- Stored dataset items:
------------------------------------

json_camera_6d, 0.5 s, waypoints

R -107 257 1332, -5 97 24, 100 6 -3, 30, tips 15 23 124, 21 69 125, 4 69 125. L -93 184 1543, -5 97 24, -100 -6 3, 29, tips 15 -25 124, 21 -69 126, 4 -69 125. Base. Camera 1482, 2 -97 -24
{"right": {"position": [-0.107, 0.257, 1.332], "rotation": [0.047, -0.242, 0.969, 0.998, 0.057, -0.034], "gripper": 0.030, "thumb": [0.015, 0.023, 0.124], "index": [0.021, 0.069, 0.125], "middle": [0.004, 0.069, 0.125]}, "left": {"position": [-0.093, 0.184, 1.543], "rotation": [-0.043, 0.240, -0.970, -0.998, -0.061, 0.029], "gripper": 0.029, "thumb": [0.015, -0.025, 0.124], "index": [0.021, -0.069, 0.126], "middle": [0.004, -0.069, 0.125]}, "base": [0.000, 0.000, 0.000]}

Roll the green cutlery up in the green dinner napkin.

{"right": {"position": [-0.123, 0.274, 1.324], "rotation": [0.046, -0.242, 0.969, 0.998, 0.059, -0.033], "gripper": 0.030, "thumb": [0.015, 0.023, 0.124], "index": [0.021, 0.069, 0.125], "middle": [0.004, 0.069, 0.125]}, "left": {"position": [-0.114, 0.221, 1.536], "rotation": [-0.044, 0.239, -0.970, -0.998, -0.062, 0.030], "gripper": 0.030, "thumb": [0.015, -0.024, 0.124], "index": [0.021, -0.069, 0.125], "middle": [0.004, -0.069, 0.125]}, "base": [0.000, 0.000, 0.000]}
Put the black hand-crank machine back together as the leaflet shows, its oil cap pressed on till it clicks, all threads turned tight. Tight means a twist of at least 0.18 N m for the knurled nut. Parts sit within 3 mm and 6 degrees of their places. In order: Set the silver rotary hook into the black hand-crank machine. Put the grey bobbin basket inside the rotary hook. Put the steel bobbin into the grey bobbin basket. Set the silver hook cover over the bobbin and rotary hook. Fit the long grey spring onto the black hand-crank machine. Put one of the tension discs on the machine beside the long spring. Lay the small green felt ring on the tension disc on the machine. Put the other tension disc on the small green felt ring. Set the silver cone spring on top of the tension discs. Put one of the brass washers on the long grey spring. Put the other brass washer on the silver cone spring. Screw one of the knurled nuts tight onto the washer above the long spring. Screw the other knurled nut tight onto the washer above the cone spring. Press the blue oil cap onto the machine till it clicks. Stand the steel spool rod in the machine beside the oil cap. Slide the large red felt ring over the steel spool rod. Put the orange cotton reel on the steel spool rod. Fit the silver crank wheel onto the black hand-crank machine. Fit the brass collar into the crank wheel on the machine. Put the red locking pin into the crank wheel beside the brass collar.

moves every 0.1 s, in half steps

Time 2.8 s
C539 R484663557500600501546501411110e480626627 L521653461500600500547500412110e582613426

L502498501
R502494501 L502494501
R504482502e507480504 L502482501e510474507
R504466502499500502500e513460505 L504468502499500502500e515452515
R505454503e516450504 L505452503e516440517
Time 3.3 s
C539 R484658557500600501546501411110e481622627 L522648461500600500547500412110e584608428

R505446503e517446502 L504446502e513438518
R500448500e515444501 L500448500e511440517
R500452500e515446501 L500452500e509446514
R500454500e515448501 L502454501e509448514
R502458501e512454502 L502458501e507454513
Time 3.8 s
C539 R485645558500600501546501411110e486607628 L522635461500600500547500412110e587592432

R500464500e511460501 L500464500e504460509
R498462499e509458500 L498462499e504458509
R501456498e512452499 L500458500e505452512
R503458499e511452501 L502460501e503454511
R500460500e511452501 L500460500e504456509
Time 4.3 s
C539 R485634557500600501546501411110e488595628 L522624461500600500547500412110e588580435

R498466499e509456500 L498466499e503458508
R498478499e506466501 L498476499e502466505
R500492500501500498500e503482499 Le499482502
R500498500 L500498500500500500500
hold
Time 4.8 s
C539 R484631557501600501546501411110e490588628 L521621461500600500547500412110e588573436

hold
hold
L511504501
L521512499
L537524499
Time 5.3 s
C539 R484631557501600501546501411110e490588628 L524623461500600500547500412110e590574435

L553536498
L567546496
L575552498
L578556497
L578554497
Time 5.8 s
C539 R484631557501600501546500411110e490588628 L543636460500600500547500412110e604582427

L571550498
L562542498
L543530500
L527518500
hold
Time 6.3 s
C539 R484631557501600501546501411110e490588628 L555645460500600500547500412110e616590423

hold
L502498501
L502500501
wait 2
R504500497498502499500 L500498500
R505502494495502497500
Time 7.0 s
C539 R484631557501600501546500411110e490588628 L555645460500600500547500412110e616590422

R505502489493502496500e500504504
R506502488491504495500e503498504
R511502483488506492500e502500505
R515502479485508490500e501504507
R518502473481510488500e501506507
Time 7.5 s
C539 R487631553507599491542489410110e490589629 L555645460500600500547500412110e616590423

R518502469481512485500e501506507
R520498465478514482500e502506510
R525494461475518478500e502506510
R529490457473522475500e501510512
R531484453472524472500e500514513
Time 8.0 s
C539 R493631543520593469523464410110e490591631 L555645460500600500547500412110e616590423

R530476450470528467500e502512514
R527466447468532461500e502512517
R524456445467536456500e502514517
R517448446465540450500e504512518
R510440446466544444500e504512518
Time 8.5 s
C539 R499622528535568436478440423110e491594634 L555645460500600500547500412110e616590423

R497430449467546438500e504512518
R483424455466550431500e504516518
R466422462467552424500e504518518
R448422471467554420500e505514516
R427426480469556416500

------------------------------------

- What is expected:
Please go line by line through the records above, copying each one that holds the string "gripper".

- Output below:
{"right": {"position": [-0.107, 0.257, 1.332], "rotation": [0.047, -0.242, 0.969, 0.998, 0.057, -0.034], "gripper": 0.030, "thumb": [0.015, 0.023, 0.124], "index": [0.021, 0.069, 0.125], "middle": [0.004, 0.069, 0.125]}, "left": {"position": [-0.093, 0.184, 1.543], "rotation": [-0.043, 0.240, -0.970, -0.998, -0.061, 0.029], "gripper": 0.029, "thumb": [0.015, -0.025, 0.124], "index": [0.021, -0.069, 0.126], "middle": [0.004, -0.069, 0.125]}, "base": [0.000, 0.000, 0.000]}
{"right": {"position": [-0.123, 0.274, 1.324], "rotation": [0.046, -0.242, 0.969, 0.998, 0.059, -0.033], "gripper": 0.030, "thumb": [0.015, 0.023, 0.124], "index": [0.021, 0.069, 0.125], "middle": [0.004, 0.069, 0.125]}, "left": {"position": [-0.114, 0.221, 1.536], "rotation": [-0.044, 0.239, -0.970, -0.998, -0.062, 0.030], "gripper": 0.030, "thumb": [0.015, -0.024, 0.124], "index": [0.021, -0.069, 0.125], "middle": [0.004, -0.069, 0.125]}, "base": [0.000, 0.000, 0.000]}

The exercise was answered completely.